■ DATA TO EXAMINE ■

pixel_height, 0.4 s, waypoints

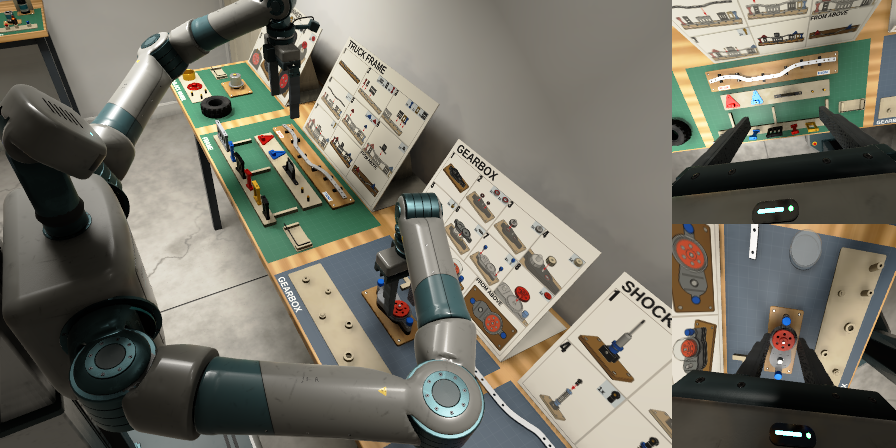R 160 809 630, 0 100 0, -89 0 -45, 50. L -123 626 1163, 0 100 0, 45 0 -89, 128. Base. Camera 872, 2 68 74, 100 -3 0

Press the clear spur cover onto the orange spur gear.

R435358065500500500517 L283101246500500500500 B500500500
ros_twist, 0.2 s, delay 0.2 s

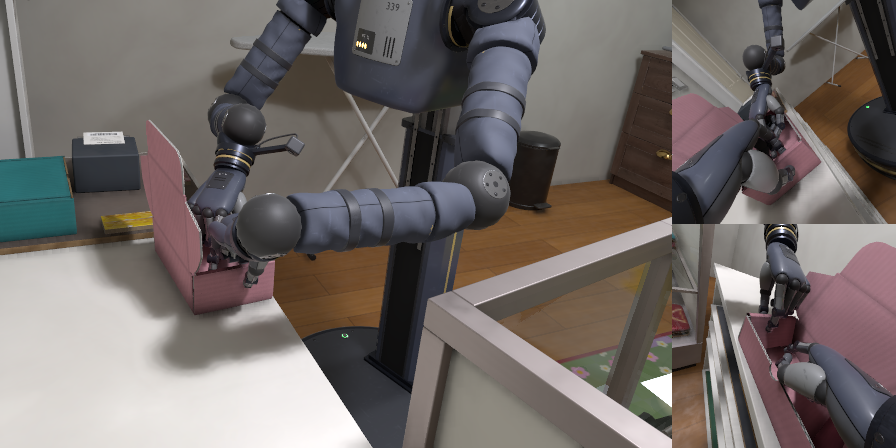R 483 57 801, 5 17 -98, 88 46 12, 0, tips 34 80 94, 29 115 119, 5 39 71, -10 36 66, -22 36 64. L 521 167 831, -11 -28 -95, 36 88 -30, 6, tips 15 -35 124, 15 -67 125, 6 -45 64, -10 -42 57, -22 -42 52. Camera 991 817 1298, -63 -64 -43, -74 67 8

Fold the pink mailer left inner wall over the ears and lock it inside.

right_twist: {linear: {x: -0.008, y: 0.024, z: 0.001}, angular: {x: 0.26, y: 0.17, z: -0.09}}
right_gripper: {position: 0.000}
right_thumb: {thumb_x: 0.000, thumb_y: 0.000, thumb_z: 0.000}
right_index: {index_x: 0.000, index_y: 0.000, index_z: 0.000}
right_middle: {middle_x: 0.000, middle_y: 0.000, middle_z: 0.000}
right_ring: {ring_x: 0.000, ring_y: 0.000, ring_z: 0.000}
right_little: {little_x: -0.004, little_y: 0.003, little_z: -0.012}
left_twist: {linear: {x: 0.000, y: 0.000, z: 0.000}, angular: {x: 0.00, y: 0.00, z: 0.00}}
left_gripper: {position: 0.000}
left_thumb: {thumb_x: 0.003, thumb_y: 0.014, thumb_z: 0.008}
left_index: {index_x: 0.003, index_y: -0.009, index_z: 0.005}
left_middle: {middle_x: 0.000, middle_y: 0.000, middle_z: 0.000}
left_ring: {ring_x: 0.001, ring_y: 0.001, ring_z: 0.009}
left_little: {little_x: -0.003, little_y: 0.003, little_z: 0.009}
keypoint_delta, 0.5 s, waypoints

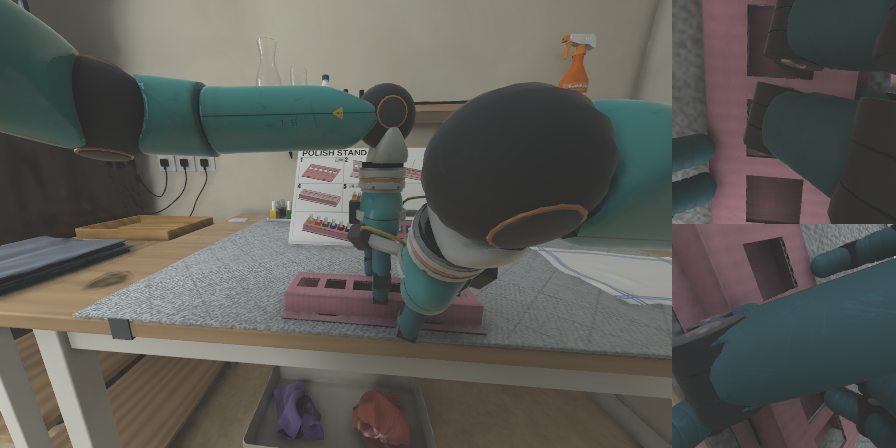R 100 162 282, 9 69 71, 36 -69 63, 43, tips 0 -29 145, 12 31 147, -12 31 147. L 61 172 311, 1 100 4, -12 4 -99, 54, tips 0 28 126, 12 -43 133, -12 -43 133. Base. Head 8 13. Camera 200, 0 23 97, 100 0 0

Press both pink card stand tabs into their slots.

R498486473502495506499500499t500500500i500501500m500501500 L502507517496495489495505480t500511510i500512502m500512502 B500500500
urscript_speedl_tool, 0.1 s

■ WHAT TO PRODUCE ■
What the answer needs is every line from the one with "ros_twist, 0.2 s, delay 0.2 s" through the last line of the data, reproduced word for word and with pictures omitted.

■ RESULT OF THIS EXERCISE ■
ros_twist, 0.2 s, delay 0.2 s

R 483 57 801, 5 17 -98, 88 46 12, 0, tips 34 80 94, 29 115 119, 5 39 71, -10 36 66, -22 36 64. L 521 167 831, -11 -28 -95, 36 88 -30, 6, tips 15 -35 124, 15 -67 125, 6 -45 64, -10 -42 57, -22 -42 52. Camera 991 817 1298, -63 -64 -43, -74 67 8

Fold the pink mailer left inner wall over the ears and lock it inside.

right_twist: {linear: {x: -0.008, y: 0.024, z: 0.001}, angular: {x: 0.26, y: 0.17, z: -0.09}}
right_gripper: {position: 0.000}
right_thumb: {thumb_x: 0.000, thumb_y: 0.000, thumb_z: 0.000}
right_index: {index_x: 0.000, index_y: 0.000, index_z: 0.000}
right_middle: {middle_x: 0.000, middle_y: 0.000, middle_z: 0.000}
right_ring: {ring_x: 0.000, ring_y: 0.000, ring_z: 0.000}
right_little: {little_x: -0.004, little_y: 0.003, little_z: -0.012}
left_twist: {linear: {x: 0.000, y: 0.000, z: 0.000}, angular: {x: 0.00, y: 0.00, z: 0.00}}
left_gripper: {position: 0.000}
left_thumb: {thumb_x: 0.003, thumb_y: 0.014, thumb_z: 0.008}
left_index: {index_x: 0.003, index_y: -0.009, index_z: 0.005}
left_middle: {middle_x: 0.000, middle_y: 0.000, middle_z: 0.000}
left_ring: {ring_x: 0.001, ring_y: 0.001, ring_z: 0.009}
left_little: {little_x: -0.003, little_y: 0.003, little_z: 0.009}
keypoint_delta, 0.5 s, waypoints

R 100 162 282, 9 69 71, 36 -69 63, 43, tips 0 -29 145, 12 31 147, -12 31 147. L 61 172 311, 1 100 4, -12 4 -99, 54, tips 0 28 126, 12 -43 133, -12 -43 133. Base. Head 8 13. Camera 200, 0 23 97, 100 0 0

Press both pink card stand tabs into their slots.

R498486473502495506499500499t500500500i500501500m500501500 L502507517496495489495505480t500511510i500512502m500512502 B500500500
urscript_speedl_tool, 0.1 s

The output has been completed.